In February, Indiana Gov. Eric Holcomb exonerated Cooper in the state’s first-ever actual innocence pardon.
Cooper says his wrongful incarceration “nearly cost him everything” and forced his wife to sell their family’s belongings and live in shelters to survive.
“Mr. Cooper was stripped of the various pleasures of basic human experience, from the simplest to the most important, which all free people enjoy as a matter of right. He missed out on the ability to raise his children, share holidays, births, funerals and other life events with loved ones, and the fundamental freedom to live one’s life as an autonomous human being,” the lawsuit states.

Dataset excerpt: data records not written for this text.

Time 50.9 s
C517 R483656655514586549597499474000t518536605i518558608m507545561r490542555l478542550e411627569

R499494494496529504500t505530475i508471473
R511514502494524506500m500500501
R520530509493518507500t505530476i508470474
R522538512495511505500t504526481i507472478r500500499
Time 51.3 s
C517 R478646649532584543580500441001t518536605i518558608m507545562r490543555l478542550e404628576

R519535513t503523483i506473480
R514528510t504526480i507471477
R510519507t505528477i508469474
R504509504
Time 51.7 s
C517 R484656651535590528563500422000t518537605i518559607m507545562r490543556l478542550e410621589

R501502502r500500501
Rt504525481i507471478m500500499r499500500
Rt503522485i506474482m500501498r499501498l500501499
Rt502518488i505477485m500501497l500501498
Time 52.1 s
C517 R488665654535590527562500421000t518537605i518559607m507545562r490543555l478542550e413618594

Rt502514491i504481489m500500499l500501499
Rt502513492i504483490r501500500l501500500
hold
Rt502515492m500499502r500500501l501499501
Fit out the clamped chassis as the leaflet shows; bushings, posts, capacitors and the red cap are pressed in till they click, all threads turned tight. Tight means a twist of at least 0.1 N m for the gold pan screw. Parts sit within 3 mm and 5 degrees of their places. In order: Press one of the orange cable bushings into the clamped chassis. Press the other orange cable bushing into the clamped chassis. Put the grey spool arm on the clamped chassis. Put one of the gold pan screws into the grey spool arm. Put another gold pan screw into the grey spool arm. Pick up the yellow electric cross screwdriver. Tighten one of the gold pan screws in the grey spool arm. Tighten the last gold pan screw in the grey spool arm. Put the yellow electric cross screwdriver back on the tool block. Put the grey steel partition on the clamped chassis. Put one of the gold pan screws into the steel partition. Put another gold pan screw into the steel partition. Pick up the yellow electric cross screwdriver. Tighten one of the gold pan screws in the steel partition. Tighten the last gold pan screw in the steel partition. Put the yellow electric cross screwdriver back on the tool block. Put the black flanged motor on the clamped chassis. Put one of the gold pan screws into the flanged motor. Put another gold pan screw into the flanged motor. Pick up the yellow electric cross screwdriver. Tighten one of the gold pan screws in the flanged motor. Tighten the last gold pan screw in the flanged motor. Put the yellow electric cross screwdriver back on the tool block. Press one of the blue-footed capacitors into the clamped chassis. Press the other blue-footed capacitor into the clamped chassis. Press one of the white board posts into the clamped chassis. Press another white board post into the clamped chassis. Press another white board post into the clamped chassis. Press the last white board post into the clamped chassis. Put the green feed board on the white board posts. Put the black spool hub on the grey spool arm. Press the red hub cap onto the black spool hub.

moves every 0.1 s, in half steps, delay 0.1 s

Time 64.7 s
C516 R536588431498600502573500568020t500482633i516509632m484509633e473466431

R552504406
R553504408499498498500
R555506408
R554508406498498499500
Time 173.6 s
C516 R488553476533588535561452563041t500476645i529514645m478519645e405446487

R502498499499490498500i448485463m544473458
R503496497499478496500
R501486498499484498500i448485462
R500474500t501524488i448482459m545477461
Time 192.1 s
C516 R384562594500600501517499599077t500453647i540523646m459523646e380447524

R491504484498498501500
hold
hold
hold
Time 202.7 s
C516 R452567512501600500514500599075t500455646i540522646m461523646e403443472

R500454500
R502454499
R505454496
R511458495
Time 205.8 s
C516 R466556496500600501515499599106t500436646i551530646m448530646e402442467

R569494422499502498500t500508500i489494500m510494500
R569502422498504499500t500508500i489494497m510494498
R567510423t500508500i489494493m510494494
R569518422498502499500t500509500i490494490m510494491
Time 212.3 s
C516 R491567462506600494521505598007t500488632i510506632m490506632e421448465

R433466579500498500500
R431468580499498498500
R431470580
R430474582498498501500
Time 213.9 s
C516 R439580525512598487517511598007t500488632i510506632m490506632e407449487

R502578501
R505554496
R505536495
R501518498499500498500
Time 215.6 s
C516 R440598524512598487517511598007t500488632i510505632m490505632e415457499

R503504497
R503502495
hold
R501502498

Cooper wants a judge to declare that Elkhart failed to properly train its officers, who he says violated his right to due process and rights to be free from false arrest, false imprisonment and wrongful conviction.
Vlado Vranjes, an attorney for Elkhart, said in an email Wednesday, “The City of Elkhart’s Law Department is aware of the lawsuit filed by Keith Cooper against the City of Elkhart, its current police chief and three former police officers. Once the City’s attorneys have had a chance to review its contents, we will file the appropriate legal response.”
One of Cooper’s attorneys, Elliot Slosar with Loevy & Loevy, said in a statement that “today begins the final chapter in Keith Cooper’s story.”
“Tragically, Keith’s 21-year wrongful conviction was not accident, but rather, the result of intentional misconduct by members of the Elkhart Police Department,” Slosar said. “It took more than two decades for Keith to finally get his name back. Today begins his much shorter journey towards rebuilding the life he once enjoyed before being framed for a crime he did not commit.”